沖縄科学技術大学院大学学長のピーター・グルース氏インタビュー
 人工知能(AI)とともに過ごす生活はかつてSF映画や小説の中にしか存在しなかった。しかし、フィクションでしかなかったAI社会が、私たちが生きている間に実現する可能性が最近の研究の進歩により示唆されている。AIを搭載したスマートマシンは社会全体を混乱させる可能性もある。私たちの生活にAIをうまく適応させるには、日々の生活に安全かつ生産的に導入するための慎重な計画、教育、法整備を進めるなど、事前の準備が必要だ。

 人間と同等の知能を持つAIはまだ実現していないが、さまざまな形態のAIが存在する。画像分析などの高度な専門作業をするAIはいくつかの業種ですでに導入され、作業の自動化が試行されている。米スタンフォード大学の研究者らが製作した、リンパ節生検の全スライド画像を用いて乳がん診断を支援する深層学習アルゴリズムが一例だ。もっと強力なAIを実現させていく上で、その影響について考えておく必要がある。

 産業界と学術分野の研究者らは、AIがもたらす潜在的問題に関する論文を2016年に発表した。考慮が不十分なまま作られたAIはその行動が社会にとってネガティブな結果をもたらすか、または目標達成のルールをAI自身が書き換えて行動するようになる可能性がある。

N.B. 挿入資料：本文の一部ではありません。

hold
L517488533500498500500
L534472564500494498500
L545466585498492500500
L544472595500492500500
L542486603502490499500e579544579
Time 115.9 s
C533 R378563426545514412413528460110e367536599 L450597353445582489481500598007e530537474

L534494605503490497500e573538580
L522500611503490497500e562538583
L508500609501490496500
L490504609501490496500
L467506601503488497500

 例えば、掃除ロボットが花瓶がない方が早く掃除できると判断してその花瓶を壊すとか、目の前の汚い部屋を見ないようにするために自分の視覚センサーを無視する、といったことが指摘されている。これらは大して害がない例かもしれないが、もっと恐ろしい結果をもたらすような状況は想像に難くない。

対人スキルが重要


 AIが社会をどのように変えていくかを考えておくことも重要だ。産業革命は製品製造において社会に根本的な変化をもたらし、人々は工場で作業員としての雇用を探し始めたが、技術進歩によってそれらの業務の一部は自動システムに置き換えられてきた。自動化による影響はこれまで主に単純労働に限られていた。しかし、AIの台頭によってこの制限はなくなり、より多様な業務が自動化されるだろう。

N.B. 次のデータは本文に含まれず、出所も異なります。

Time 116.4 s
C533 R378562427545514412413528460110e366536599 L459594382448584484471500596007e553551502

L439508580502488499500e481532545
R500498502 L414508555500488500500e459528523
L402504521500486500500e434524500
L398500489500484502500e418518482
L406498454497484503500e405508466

 PwCコンサルティングの18年の報告書によれば、反復作業や計算作業が主体の財務や通信などの分野で自動化が進行中であることが示唆されている。報告書はさらに、日本の雇用の約25%が自動化リスクにさらされると推定している(米国は40%)。自動化がより多くの業種に広がってくると、クリティカルシンキングやクリエーティブシンキング、対人関係のスキルを高めることが次世代にとって重要となる。これらの領域は自動化される可能性が低いからだ。

ベンチャーが雇用創出


 国による管理が適正に行われれば、自動化の進展は日本にとってむしろ好機となるだろう。起業を奨励すれば教育水準が高く、高度な技術を持つ日本人の就職先が増え、AIによる雇用損失を軽減できる。前回このコラムで触れたように大学は、学生や研究者がベンチャービジネスを立ち上げられるイノベーションエコシステムを醸成するという重要な役割を果たす必要がある。サービス業などのソーシャルスキルが大きな役割を果たす産業では自動化は困難で、雇用は今後も継続していく。人文科学を教育するのも大学の役割だ。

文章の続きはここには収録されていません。